O apoio a crianças e jovens cujos direitos não são respeitados existe no Luxemburgo, é totalmente gratuito e ganha maior procura precisamente no arranque de cada ano lectivo, altura em que os problemas escolares tendem a acumular-se. Em entrevista ao Letzebuerg Hoje, Melanie, da equipa do OKAJU — o Ombudsman para as Crianças e os Jovens —, explicou como a instituição intervém junto das famílias, com especial atenção à comunidade lusófona do Grão-Ducado.
Perante situações escolares, a primeira linha de acção passa por contactar as direcções dos estabelecimentos de ensino, de modo a obter uma imagem clara do caso e a avaliar as possibilidades de intervenção. Quando se justifica, as equipas deslocam-se às escolas e a outros locais frequentados por crianças. Boa parte dos processos está ligada a questões de inclusão e às necessidades específicas de menores que, na prática, nem sempre conseguem reunir as condições a que têm direito.

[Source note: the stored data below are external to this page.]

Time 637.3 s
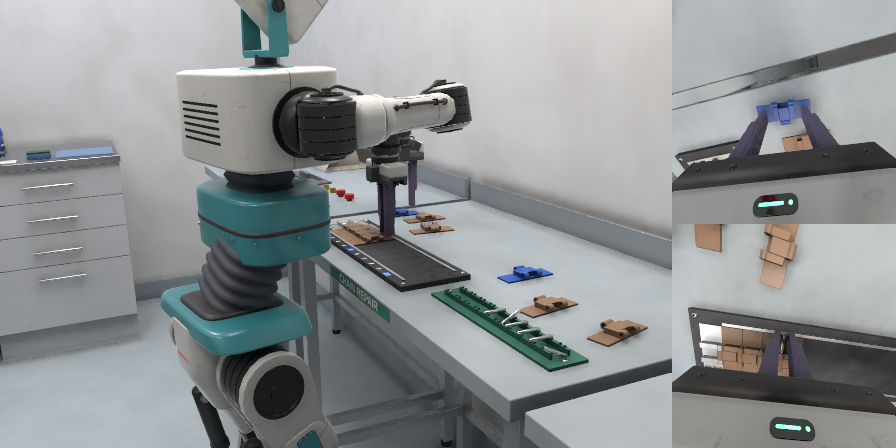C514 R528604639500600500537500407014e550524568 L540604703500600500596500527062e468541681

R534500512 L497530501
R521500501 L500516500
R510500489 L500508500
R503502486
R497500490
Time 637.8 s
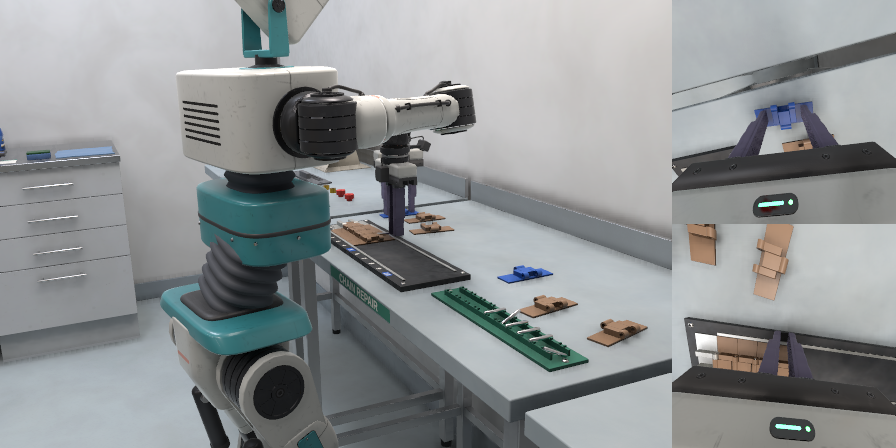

Com o início de cada ano escolar regressa também uma vaga de pedidos relacionados com inscrições em creches e estruturas de acolhimento. Para as matérias estritamente ligadas à escolarização existe ainda um mediador específico — o mediador escolar —, com quem o OKAJU trabalha de perto e para quem reencaminha determinados pedidos, garantindo que cada família é orientada para o serviço adequado.
O contacto pode ser feito por telefone, por correio electrónico ou através de um formulário disponível no sítio da instituição, sendo cada pedido tratado com a maior brevidade possível. A partir daí, é marcado um encontro na Maison des Droits de l’homme, sede do organismo, para compreender as necessidades da situação; obtido o acordo da pessoa, o OKAJU contacta as comunas ou as administrações envolvidas e vai informando o requerente à medida que o caso evolui.

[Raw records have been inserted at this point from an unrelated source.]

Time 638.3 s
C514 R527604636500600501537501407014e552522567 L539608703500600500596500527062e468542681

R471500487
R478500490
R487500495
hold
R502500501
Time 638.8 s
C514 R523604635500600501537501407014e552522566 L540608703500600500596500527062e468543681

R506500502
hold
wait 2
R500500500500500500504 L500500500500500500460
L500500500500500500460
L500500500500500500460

A barreira linguística é um dos principais obstáculos para os portugueses que chegam todos os anos ao Luxemburgo. Para a contornar, a instituição recorre a colaboradores que falam português e, quando tal não é possível, a tradutores que ajudam a manter o diálogo. «As nossas portas estão abertas», sublinhou Melanie, convidando quem enfrente qualquer situação relacionada com crianças ou jovens a não hesitar em pedir informação.
Entre os casos que recorda com satisfação está o de uma família que estava a perder o direito de permanecer na sua habitação e se viu obrigada a sair de casa com os filhos. Com o apoio de outros actores da comunidade portuguesa, o OKAJU ajudou a família a encontrar um novo lar — um desfecho que, nas palavras da responsável, deixa a equipa «muito feliz» por poder ajudar.

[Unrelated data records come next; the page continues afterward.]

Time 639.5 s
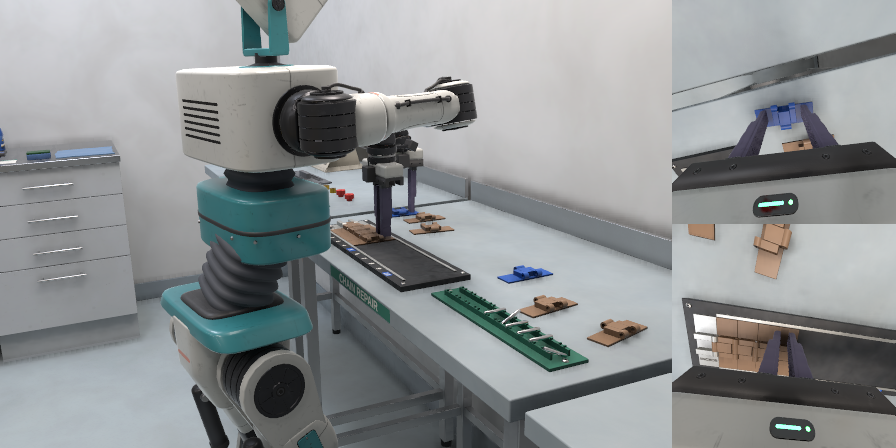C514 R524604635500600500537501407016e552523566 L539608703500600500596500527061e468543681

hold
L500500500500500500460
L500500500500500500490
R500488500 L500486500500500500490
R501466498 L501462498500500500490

Outra área sensível prende-se com crianças retiradas às famílias, situações em que se torna difícil manter o contacto entre irmãos. Por considerar que a preservação dos laços familiares é um direito, sempre que sirva o bem-estar da criança, a instituição procura sensibilizar as estruturas de acolhimento para a importância desse contacto, articulando a colaboração entre serviços quando os irmãos são separados.
Muitos processos envolvem transferências transfronteiriças, frequentemente ligadas à segurança social ou à saúde, o que obriga a contactar a Caixa Nacional de Saúde luxemburguesa ou os organismos congéneres dos países vizinhos. Cerca de 10% das crianças acolhidas em instituições vivem fora do país, o que exige uma cooperação estreita com os Estados limítrofes, sobretudo quando há decisões judiciais em causa. Todos os serviços são gratuitos e, no primeiro contacto, não é exigida qualquer documentação, ainda que seja aconselhável enviar desde logo as peças justificativas disponíveis. Trata-se, recorda Melanie, de uma instituição independente, sem ligação a qualquer administração, que procura ser uma porta de acesso ao direito de todas as crianças à informação e à representação, incluindo o recurso a um advogado ou a uma defesa em tribunal. Presentemente, o OKAJU convida crianças e jovens dos 6 aos 18 anos a contribuir para o seu relatório de 2026, mantém o programa Young Advisors para adolescentes dos 13 aos 18 anos e apoia projectos científicos com universidades, entre os quais o CHAMP e o HERO, com a Universidade do Luxemburgo, e o LARC, com a Universidade de Lausana. A instituição mantém ainda várias colaborações com associações no Grão-Ducado, incluindo as de matriz portuguesa, que podem contactá-la para acolher informação nas suas instalações ou sinalizar situações que afectem as comunidades que representam.